Seperti yang disebutkan oleh Darrel Miller, spesifikasi lengkapnya dapat ditemukan di RFC7230 .


jawaban yang bagus. Anda menulis "Ini dimungkinkan karena di server web Anda, Anda dapat (dan jika saya tidak salah, Anda harus) mengatur satu vhost untuk menjadi host default. Vhost default ini digunakan setiap kali header host tidak cocok dengan virtual yang dikonfigurasi. host. " Saya ingin memeriksa di RFC7230 tetapi tidak vhosthanya menemukan 3 kejadian dekat yang virtual hostartinya tidak dekat dengan frasa Anda dan 12 untuk defaultsebagian besar tentang port,
Alexei Martianov

about host only that: "Jika tidak, maka jika kolom header Host disediakan dengan nilai kolom yang tidak kosong, komponen otoritasnya sama dengan nilai kolom Host." - tidak IMHO sama. Bisakah Anda mengarahkan saya untuk menunjuk RFC tentang itu?
Alexei Martianov

sisi praktis: ke beberapa server saya mengirim POST dengan header host = nama domain dan mendapatkan 200 (ok), saya mengirim header host yang diubah dan mendapatkan 404 (tidak ditemukan). Apakah itu berarti server tidak by the bookdikonfigurasi dengan benar (sepenuhnya )?
Alexei Martianov

karena komentar tidak dapat diedit: kutipan di 2 hampir defaultkata ditemukan oleh pencarian,Otherwise, the authority component is assigned the default name configured for the server
Alexei Martianov

aneh. semua 3 kemunculan virtual hostditemukan oleh pencarian saya di tools.ietf.org/html/rfc7230 ada di Appendix A. HTTP Version History. Sepertinya pencarian Anda menemukan yang lain.
Alexei Martianov

30

Saya akan selalu merekomendasikan pergi ke sumber otoritatif ketika mencoba memahami arti dan tujuan header HTTP.

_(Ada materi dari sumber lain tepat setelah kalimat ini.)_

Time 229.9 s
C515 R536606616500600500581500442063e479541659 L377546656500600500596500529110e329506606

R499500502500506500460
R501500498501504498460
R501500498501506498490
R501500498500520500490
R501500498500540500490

Kolom header "Host" dalam permintaan memberikan informasi host dan port
dari URI target, yang memungkinkan server asal untuk
membedakan sumber daya saat melayani permintaan untuk beberapa
nama host pada satu alamat IP.

https://tools.ietf.org/html/rfc7230#section-5.4

Dengan menggunakan situs kami, Anda mengakui telah membaca dan memahami Kebijakan Cookie dan Kebijakan Privasi kami.
Licensed under cc by-sa 3.0 with attribution required.